A mentira é uma fórmula poderosa, pois não só engana e esconde como pode causa sofrimento. E quando o feitiço se vira contra o feiticeiro, no preciso momento em que a mulher do sorriso primoroso volta a entrar, de rompante, no seu destino, André terá de tomar uma das mais complicadas decisões da sua vida. Contar a verdade ou... prolongar a ilusão? Talvez lhe fosse possível desmistificar o mistério que envolve o autor de um romance cheio de promessas, mas se nem no seu emprego lhe é permitido sequer fazer uso da sua total capacidade de escritor, como conseguirá, alguma vez, conquistar a mulher dos seus sonhos com a mais pura sinceridade?

Como casal protagonista, estas duas personagens são de um encanto e elegância extraordinários, partilhando com o leitor, e sem qualquer pudor, todas as suas dúvidas e dilemas, vontades e sentimentos. Mas também o leque de intervenientes secundários é um autêntico doce, incluindo personalidades como a sensível e empenhada Mademoiselle Mirabeu, a directa e constantemente presente Bernadette e, até mesmo, o charming e lovely gentleman Sam Goldberg. Agraciando o enredo com tiradas cómicas ou momentos ligeiramente mais sérios e comoventes, este conjunto de personagens é exímio na forma em como comunica, através da palavra escrita, com o leitor, possibilitando a que seja entretecida uma ligação extremamente forte e emocional entre quem lê e quem é lido.
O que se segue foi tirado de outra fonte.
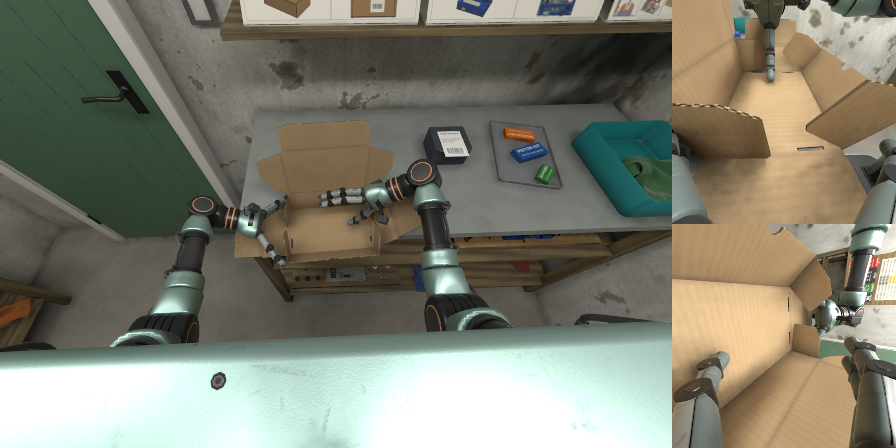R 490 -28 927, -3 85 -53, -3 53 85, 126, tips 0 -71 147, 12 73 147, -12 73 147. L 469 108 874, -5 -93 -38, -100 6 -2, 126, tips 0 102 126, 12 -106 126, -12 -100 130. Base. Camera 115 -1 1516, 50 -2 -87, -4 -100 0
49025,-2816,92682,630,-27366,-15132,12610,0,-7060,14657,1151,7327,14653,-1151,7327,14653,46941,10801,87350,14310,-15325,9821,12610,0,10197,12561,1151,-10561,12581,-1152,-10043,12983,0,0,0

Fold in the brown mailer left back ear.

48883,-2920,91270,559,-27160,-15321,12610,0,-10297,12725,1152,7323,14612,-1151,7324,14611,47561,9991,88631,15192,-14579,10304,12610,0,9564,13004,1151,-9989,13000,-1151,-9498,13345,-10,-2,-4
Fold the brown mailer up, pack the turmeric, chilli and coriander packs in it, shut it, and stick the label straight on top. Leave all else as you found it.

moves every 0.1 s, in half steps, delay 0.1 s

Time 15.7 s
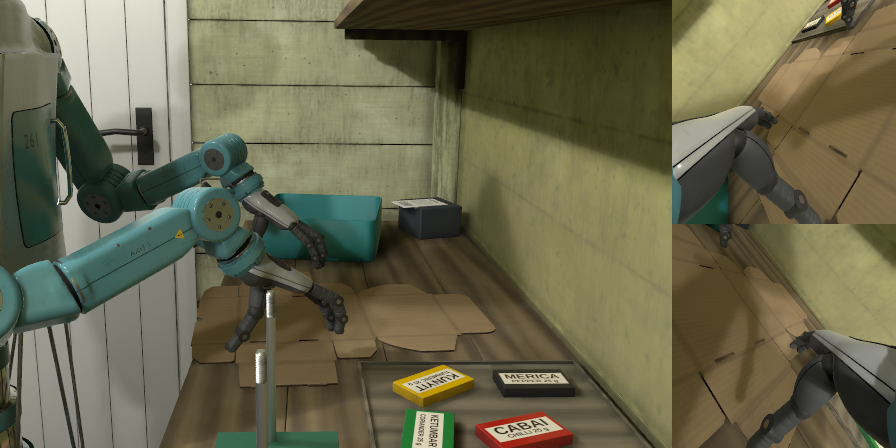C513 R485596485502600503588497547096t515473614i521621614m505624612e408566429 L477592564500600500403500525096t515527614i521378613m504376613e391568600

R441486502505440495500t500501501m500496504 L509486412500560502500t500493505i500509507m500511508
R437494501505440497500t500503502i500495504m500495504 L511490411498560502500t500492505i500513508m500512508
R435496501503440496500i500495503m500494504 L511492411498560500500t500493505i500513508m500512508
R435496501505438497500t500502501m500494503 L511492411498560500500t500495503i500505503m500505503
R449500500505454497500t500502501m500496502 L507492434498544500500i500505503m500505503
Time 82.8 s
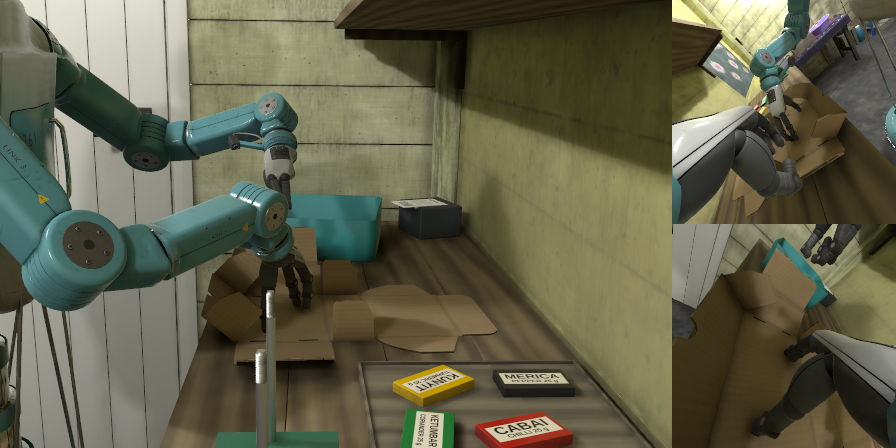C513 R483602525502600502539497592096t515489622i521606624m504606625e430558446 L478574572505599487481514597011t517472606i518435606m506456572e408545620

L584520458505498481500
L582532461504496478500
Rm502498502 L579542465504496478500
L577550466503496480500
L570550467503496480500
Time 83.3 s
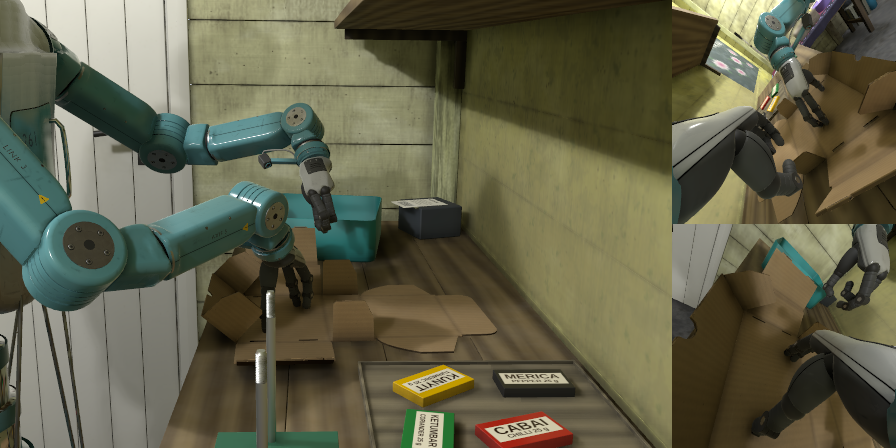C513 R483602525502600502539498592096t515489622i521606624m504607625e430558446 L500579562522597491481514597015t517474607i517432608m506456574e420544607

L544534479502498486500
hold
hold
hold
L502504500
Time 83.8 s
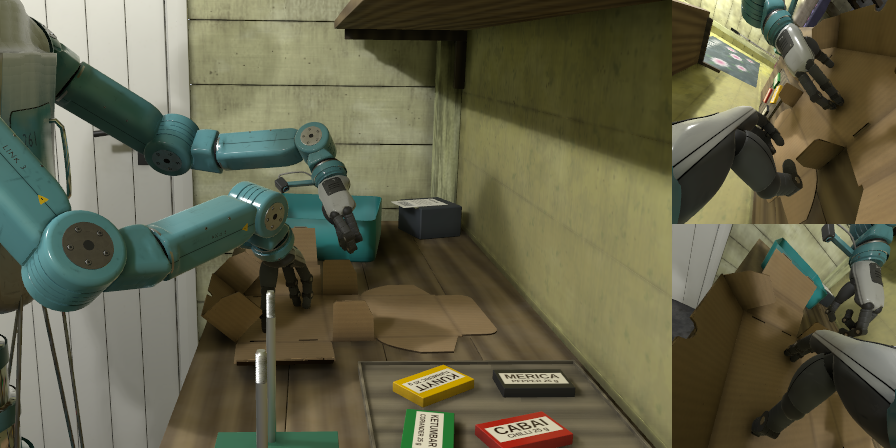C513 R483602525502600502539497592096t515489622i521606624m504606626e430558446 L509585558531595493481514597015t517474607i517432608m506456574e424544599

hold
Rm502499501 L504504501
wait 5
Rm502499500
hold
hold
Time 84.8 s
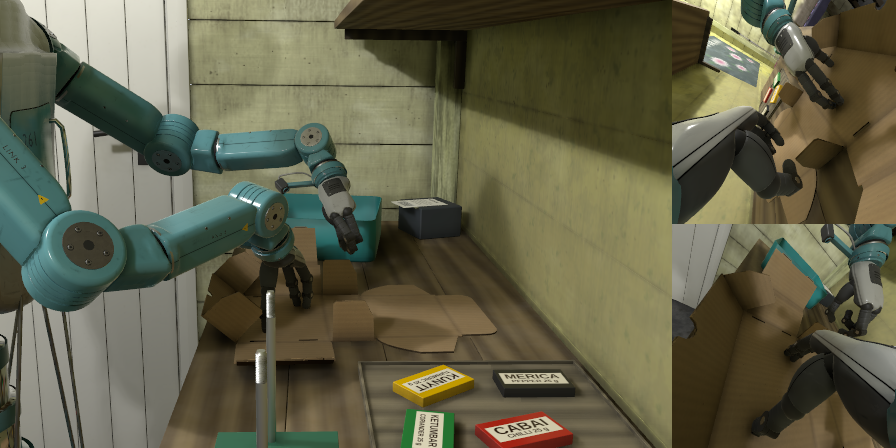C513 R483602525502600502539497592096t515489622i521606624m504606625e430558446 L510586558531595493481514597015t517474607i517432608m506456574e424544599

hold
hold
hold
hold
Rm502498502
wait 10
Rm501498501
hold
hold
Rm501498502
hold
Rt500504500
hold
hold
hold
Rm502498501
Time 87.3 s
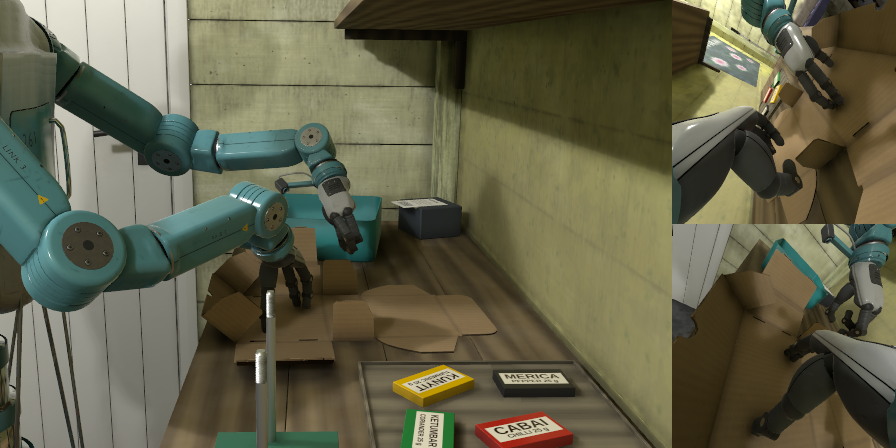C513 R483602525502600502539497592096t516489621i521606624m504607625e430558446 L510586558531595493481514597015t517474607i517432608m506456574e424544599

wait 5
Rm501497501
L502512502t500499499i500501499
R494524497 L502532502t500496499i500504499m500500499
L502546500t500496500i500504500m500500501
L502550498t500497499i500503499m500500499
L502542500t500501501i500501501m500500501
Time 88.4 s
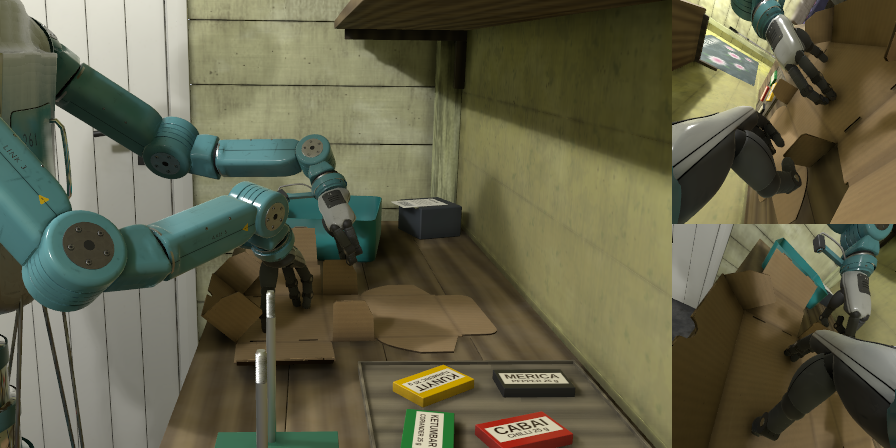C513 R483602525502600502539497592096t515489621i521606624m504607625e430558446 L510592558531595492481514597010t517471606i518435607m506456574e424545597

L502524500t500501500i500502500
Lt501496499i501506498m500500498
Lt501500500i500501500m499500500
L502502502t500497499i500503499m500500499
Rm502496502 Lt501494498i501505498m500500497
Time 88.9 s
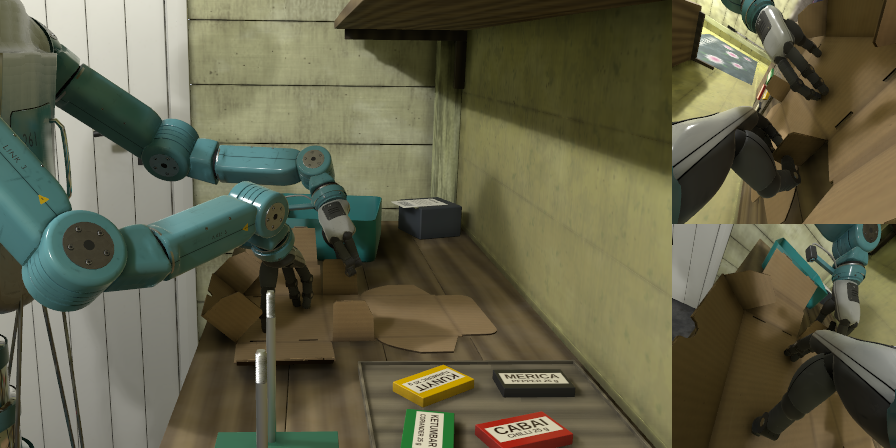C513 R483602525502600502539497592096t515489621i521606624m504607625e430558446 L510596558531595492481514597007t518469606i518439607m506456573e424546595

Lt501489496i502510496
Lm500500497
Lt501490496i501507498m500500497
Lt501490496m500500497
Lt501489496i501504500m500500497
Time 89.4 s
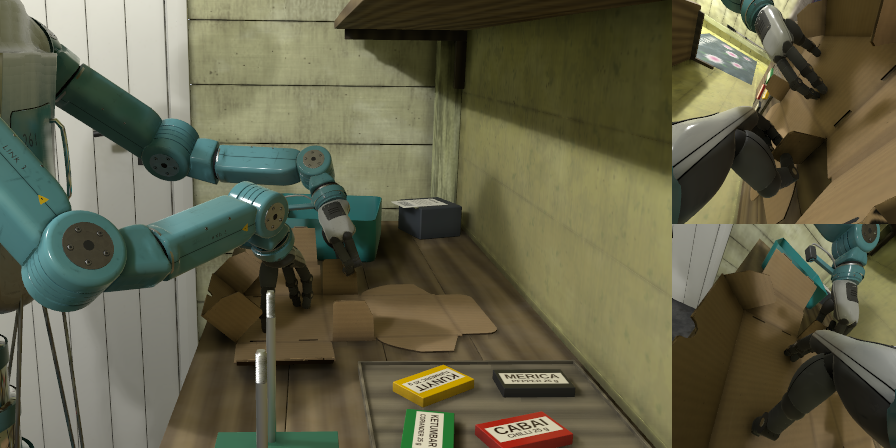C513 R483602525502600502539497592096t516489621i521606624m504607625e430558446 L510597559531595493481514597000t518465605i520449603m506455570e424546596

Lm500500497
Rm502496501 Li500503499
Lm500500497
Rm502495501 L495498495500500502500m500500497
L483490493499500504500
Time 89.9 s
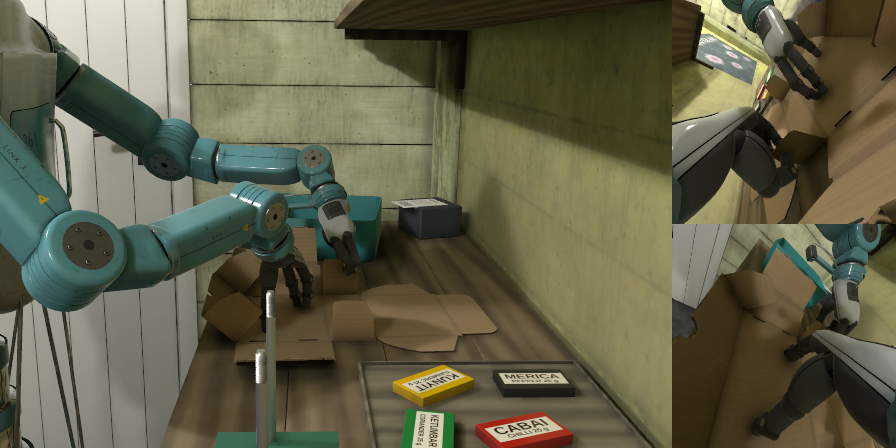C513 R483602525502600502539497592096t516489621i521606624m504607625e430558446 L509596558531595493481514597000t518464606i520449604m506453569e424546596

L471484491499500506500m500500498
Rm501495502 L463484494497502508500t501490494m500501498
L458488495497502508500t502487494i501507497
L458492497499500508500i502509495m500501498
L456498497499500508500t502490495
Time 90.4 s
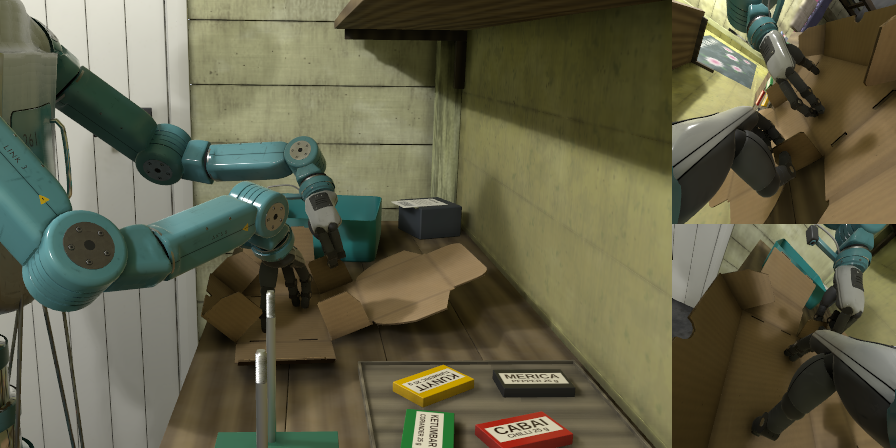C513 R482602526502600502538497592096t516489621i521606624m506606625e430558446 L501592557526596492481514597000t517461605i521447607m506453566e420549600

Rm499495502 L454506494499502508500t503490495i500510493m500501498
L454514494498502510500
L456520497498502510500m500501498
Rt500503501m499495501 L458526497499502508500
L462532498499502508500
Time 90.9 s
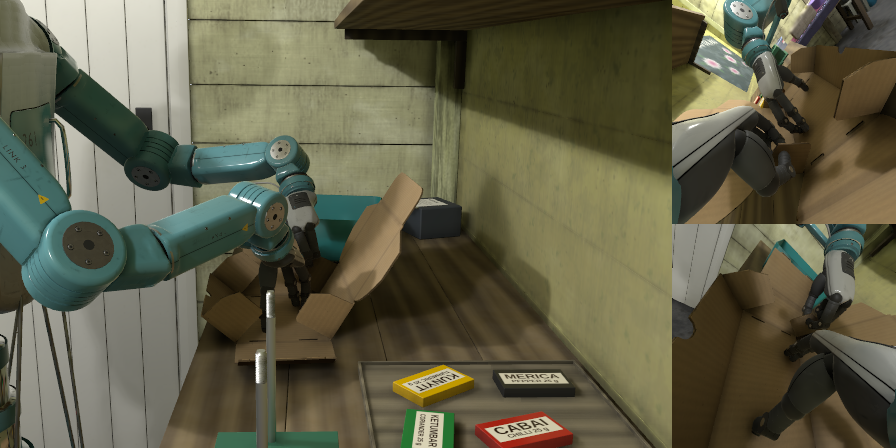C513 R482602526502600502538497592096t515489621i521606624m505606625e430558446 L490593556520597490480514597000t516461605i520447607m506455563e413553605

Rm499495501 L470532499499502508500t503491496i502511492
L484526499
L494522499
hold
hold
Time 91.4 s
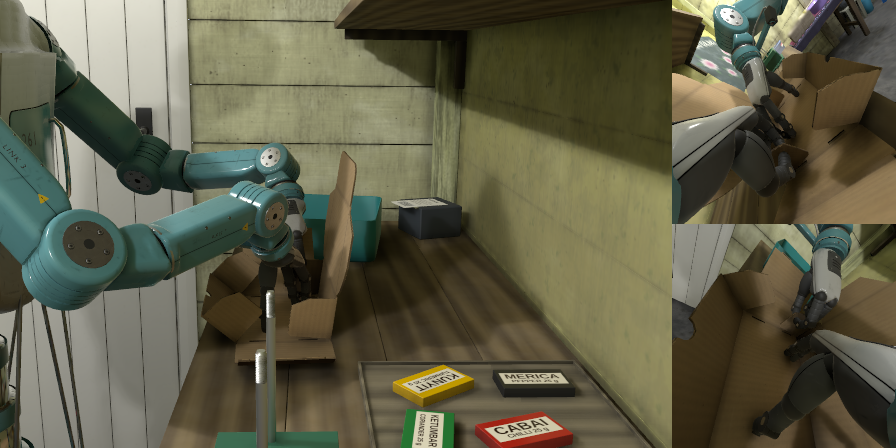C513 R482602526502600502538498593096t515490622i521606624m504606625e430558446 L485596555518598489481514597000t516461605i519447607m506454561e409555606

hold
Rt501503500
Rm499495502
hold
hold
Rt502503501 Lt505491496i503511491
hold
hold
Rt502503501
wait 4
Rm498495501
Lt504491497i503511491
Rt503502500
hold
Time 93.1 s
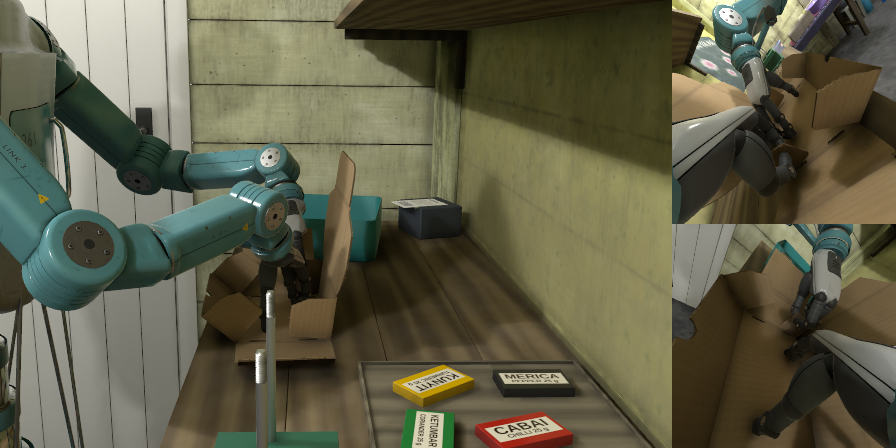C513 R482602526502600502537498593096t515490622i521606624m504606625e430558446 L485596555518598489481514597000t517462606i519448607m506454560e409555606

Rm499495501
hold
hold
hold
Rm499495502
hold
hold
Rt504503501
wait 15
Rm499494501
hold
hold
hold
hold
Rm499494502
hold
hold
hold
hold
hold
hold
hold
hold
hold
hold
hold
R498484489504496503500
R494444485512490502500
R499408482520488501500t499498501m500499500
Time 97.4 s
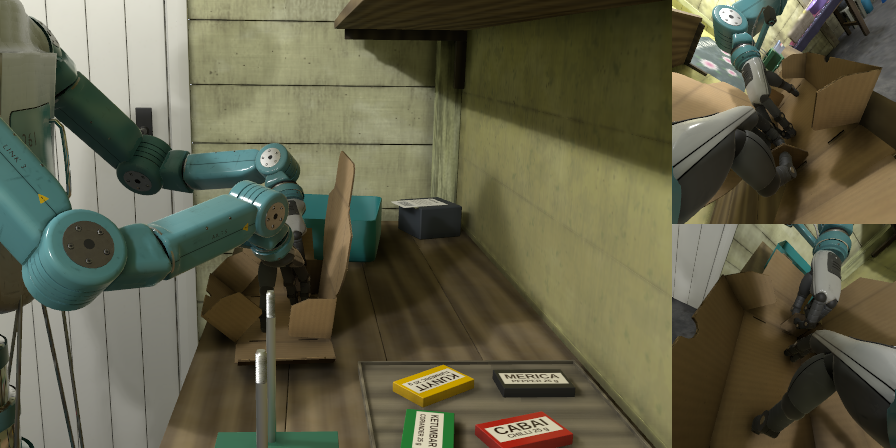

O cenário é do mais belo e romântico que possa surgir, por entre as sinuosas e cosmopolitas vielas da eterna Cidade da Luz. Paris é sempre um pano de fundo de suprema beleza, que não só confere à trama um certo travo de magia e possibilidades infinitas, como ajuda à representação de uma história de amor entre duas pessoas que ainda não sabem o que sentem uma pela outra, ou como devem lá chegar.
A par com todo o ambiente de derradeiro primor, encontra-se um estilo de escrita peculiar e incomparavelmente atractivo. O modo como a própria narrativa se inicia, com uma descrição, na primeira pessoa, de um assalto emocional tremendo e da forma como este se viu gradualmente ultrapassado é delicioso na medida em que, num jeito de confidência entre amigas, o leitor se vai pondo a par do que aconteceu e de como uma vida corriqueira e feita de hábitos se viu irrefutavelmente modificada.

Pessoalmente, esta foi uma viagem que experienciei de um só sopro. Adorei cada momento, cada descrição gastronómica, sentimental e paisagística, cada alusão ao mundo editorial – que tanta curiosidade e interesse me suscita! –, e cada acção, gesto e atitude tomadas em prol do amor e da felicidade. A esperança é uma sensação que nunca deve ser perdida, muito menos quando a desistência, o desespero ou a desilusão se apresentam como o caminho mais fácil e curto. É que por vezes os riscos têm os seus frutos... e se não formos nós a colhê-los, quem será?
Uma romanticíssima e maravilhosa aposta da Quinta Essência, uma editora feminina cheia de charme e airosidade, que sabe, na perfeição, como fazer surgir um sorriso até nos mais tristes dos lábios. «[...] uma vez que a primeira frase, aquela com que um livro começa, é como o primeiro olhar trocado entre duas pessoas que ainda não se conhecem.» Gostei muito.